Huawei has already been investing in the domestic semiconductor sector, especially among smaller operators, a chip industry executive said.

“Huawei has strong abilities in chip design, and we are very happy to help a trustworthy supply chain develop its capabilities in chip manufacturing, equipment and materials. Helping them is helping ourselves,” rotating chairman Guo Ping told journalists in September.

Riaz Haq said...

The White House released a report on Tuesday that offers a solemn assessment of American companies prioritizing profits over national security and long-term sustainability. “A focus on maximizing short-term capital returns has led to the private sector’s underinvestment in long-term resilience,” the 250-page report states.

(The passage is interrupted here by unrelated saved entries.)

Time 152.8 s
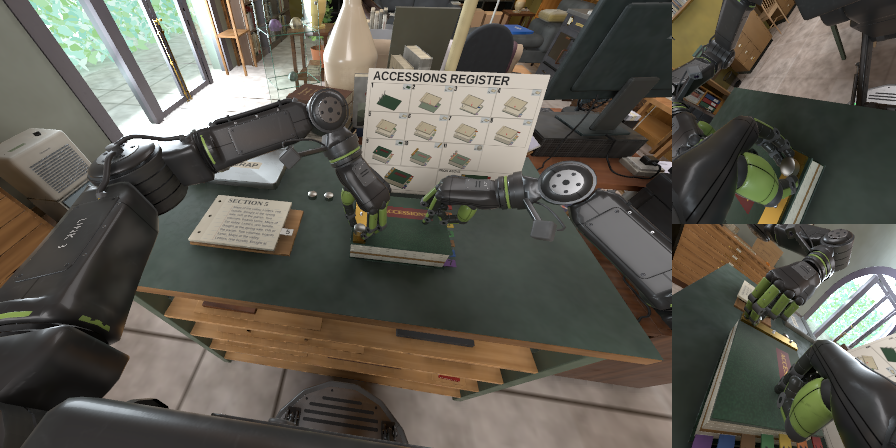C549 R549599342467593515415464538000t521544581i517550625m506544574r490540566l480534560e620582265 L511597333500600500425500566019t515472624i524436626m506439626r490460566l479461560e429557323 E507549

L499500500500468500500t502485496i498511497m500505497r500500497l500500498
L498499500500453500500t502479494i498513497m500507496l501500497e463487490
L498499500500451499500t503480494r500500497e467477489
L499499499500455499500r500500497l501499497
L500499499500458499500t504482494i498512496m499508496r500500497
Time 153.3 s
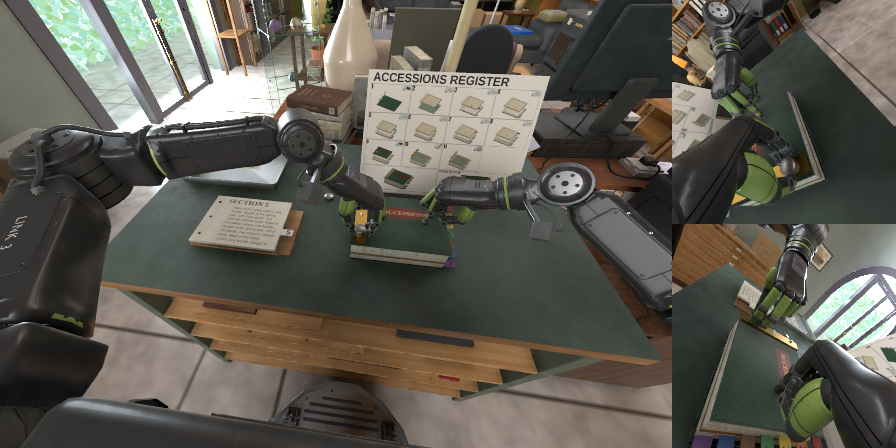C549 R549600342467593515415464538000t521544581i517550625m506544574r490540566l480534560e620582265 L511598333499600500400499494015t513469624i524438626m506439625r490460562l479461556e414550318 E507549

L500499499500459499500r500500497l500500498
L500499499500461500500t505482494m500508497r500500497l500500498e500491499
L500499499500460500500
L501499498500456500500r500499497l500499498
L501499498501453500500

The United States has a competitive advantage over China in the production of semiconductor manufacturing equipment (SME), which provides a chokepoint that can limit “advanced semiconductor capabilities in countries of concern.”

The report details the findings and recommendations of the Administration’s 100-day supply chain review required by President Biden’s executive order from February that directed the review of four key industries: semiconductors, large capacity batteries, critical minerals and pharmaceuticals. The report states that the Chinese government’s “massive subsidy campaign [as much as $200 billion over the past eight years] to develop its domestic semiconductor capability” has exploited “gray areas” in international trade rules and avoided World Trade Organization (WTO) oversight. The Chinese government has propped up key tech industries, including semiconductors manufacturing and SME production, through a “novel subsidy strategy” meant to avoid “transparency requirements of the WTO subsidy regime.” Essentially, government subsidies are booked as “investments” to avoid WTO disclosure rules.

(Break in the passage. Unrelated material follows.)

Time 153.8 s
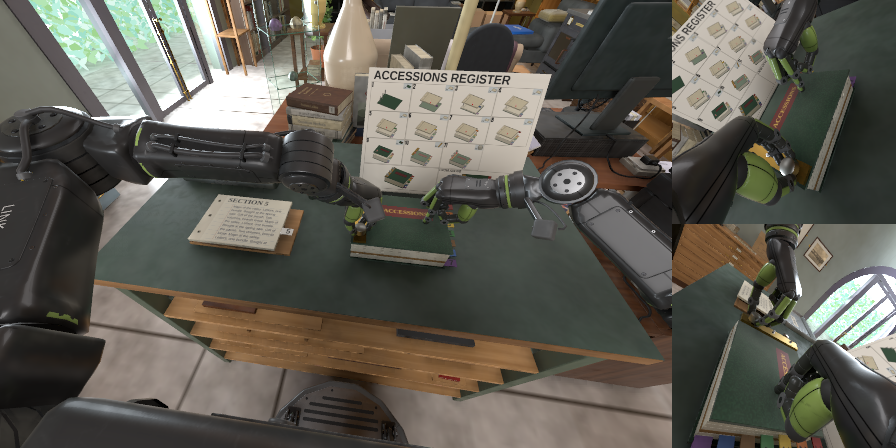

This one of many “innovation mercantilist” tactics that Chinese state has practiced for years, according to a recent report and event by the Information Technology & Innovation Foundation which details China’s deleterious impact on competitive international ecosystems for semiconductors, telecommunications equipment, biopharmaceuticals, solar photovoltaics, and high-speed rail. Co-author Stephen Ezell estimates that the US loses out on some 5000 semiconductors patents annually because of this predation.

The Chinese Communist Party has made a concerted effort to dominate the semiconductor market. The Made in China 2025 plan aims to produce 70 percent of China’s chip demand indigenously and pledges as much as $1.4 trillion of investment into China’s semiconductor industries.

Memory chips are the “most mature” of these efforts. Yangtze Memory Technologies (YMTC), which has received $24 billion in state subsidies, has emerged as a “national champion memory chip producer.” A report by James Mulvenon this year identifies ties between YMTC and the People’s Liberation Army.

“It’s not just YMTC,” cautioned Emily de La Bruy√®re, senior fellow at the Foundation for the Defense of Democracies, during a China Tech Threat roundtable forum this week. “Changxin Memory Technologies [CXMT] is equally propped up and potentially equally connected to the [People’s Liberation Army].” The roundtable titled "Let the Chips Fall?" explored the theme of how the next Undersecretary for the Department of Commerce’s Bureau of Industry and Security (BIS) should address semiconductor policy.

The White House report appears to be a de facto roadmap for the next BIS chief and is notable for naming leading Chinese fabs with military connections which have yet to be designated as Military End Users or on the Entity List. In no uncertain words, the bipartisan United State China Commission issued a report earlier this month, Unfinished Business: Export Control and Foreign Investment Reforms which critiqued BIS for failing to issue the lists of foundational and emerging technologies as required by the 2018 Export Reform and Control Act. Such a publication would likely trigger action against the Chinese fabs.

“While the United States no longer leads the world in semiconductor manufacturing capabilities,” it has a competitive advantage over China in semiconductor manufacturing equipment (SME), the White House report adds.